What does it mean for sterling?

 Andy Scott, associate director of FX advisory services at foreign currency specialists, HiFX, said:  “This morning’s news that UK consumer price inflation is at a record low is very good news since we have an economy that is on the right path with robust growth and falling unemployment. Sterling weakened by around 0.5 cent against both the dollar and the euro following the release, since the disinflationary environment would suggest a neutral or easing monetary policy stance. The Bank of England however recently suggested that the next move will be to hike rates, albeit not for a while yet.

“The components where prices are falling are predominantly food and energy, neither of which people can hold off buying for any real length of time, so the risk of deflation is negligible. What this does is provide a boost to households’ disposable income and unless the current economic environment turns sour, it should result in increased levels of consumer spending. The interesting dynamic will be what impact it has on wage settlements which are a big focus for the Bank of England who have forecast wage growth to rise to over 3% this year and next.

“Currently, average wage growth is just 1.7% and with inflation of just 0.3%, employers have good reason to temper expectations of bumper pay rises. What will ultimately determine whether the MPC are correct in their forecasts is of course whether demand for labour begins to outstrip supply, giving employees the stronger negotiating position.

“For sterling, the outlook remains fairly positive with the economy in growth mode but May’s General Election is certainly a short-term concern with a hung parliament previously having seen it weaken sharply.”

What does it mean for pensioners?

Vanessa Owen, head of annuities and equity release at LV=, said: “The fall in the rate of inflation is great news for those concerned about the cost of living.  This is particularly important for retirees as they are often hit hardest by rising inflation. This section of society often spends a significantly higher percentage of their disposable income on bills, such as electricity.

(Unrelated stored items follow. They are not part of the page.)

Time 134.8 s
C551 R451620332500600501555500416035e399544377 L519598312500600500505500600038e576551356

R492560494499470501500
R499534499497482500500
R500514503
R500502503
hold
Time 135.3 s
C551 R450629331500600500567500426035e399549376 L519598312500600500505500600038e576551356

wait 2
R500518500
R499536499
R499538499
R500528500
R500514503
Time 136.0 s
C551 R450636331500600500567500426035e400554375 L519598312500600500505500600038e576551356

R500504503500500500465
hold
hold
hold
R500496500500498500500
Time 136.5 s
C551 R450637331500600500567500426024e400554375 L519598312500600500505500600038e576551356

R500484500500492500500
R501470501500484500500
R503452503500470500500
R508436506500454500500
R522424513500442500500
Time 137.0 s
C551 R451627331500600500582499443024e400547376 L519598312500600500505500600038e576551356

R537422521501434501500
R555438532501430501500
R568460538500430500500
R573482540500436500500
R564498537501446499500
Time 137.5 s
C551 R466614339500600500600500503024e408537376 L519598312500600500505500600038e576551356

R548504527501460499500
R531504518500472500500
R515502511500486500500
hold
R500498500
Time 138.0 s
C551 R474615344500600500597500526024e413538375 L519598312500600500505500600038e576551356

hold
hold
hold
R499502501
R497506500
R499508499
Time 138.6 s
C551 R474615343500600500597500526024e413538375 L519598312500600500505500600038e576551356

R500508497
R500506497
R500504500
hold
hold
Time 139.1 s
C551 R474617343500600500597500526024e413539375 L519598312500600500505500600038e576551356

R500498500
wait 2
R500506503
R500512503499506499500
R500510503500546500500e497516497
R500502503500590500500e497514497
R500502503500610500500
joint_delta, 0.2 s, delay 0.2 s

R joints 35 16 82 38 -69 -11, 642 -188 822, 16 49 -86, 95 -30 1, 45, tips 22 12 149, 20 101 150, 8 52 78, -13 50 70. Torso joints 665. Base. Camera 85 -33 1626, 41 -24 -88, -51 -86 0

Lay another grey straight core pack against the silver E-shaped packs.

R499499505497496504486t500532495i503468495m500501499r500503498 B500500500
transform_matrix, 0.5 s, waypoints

“With people spending longer in retirement, the risk of inflation reducing the value of their capital is an issue that needs to be considered when deciding how to take an income from their pension fund, especially for those who are planning to take their savings as a lump sum.

“There are retirement solutions available that provide an element of inflation-proofing, yet the majority of retirees buy annuities on a level basis. However, since the Budget, we have seen this start to change, with those approaching retirement now looking for alternatives such as income drawdown, fixed term and investment linked annuities. We always encourage savers to shop around in order to make the most of their pension pots and achieve the level of income and flexibility they require.”

1 thought on “Inflation falls to record low: What it means for interest rates, sterling and more”

  1. Jive Bunny says:

    “If it turns negative this will be the first ‘deflation’ experienced in the UK since the 1960.” Really???!! Check this out – Open the spreadsheet and click “RPI All items 1948 to 2014 1” then look at row 70 columns G thru N relating to 2009 months March to October 2009 and ol Ben thinks there hesn’t been deflation since 1960?? Er try 2009 Ben, the overall “inflation rate” for that year was -0.5%…..

    “Deflation is dangerous because it causes companies and consumers to do the exact thing that causes more deflation – delay spending in the hope of further price falls in future.” That’ll be why computers, TV’s and stereos etc, all of which have been falling in price since the 1990’s have been getting purchased all thru that time then !

    Are these people really “experts”?????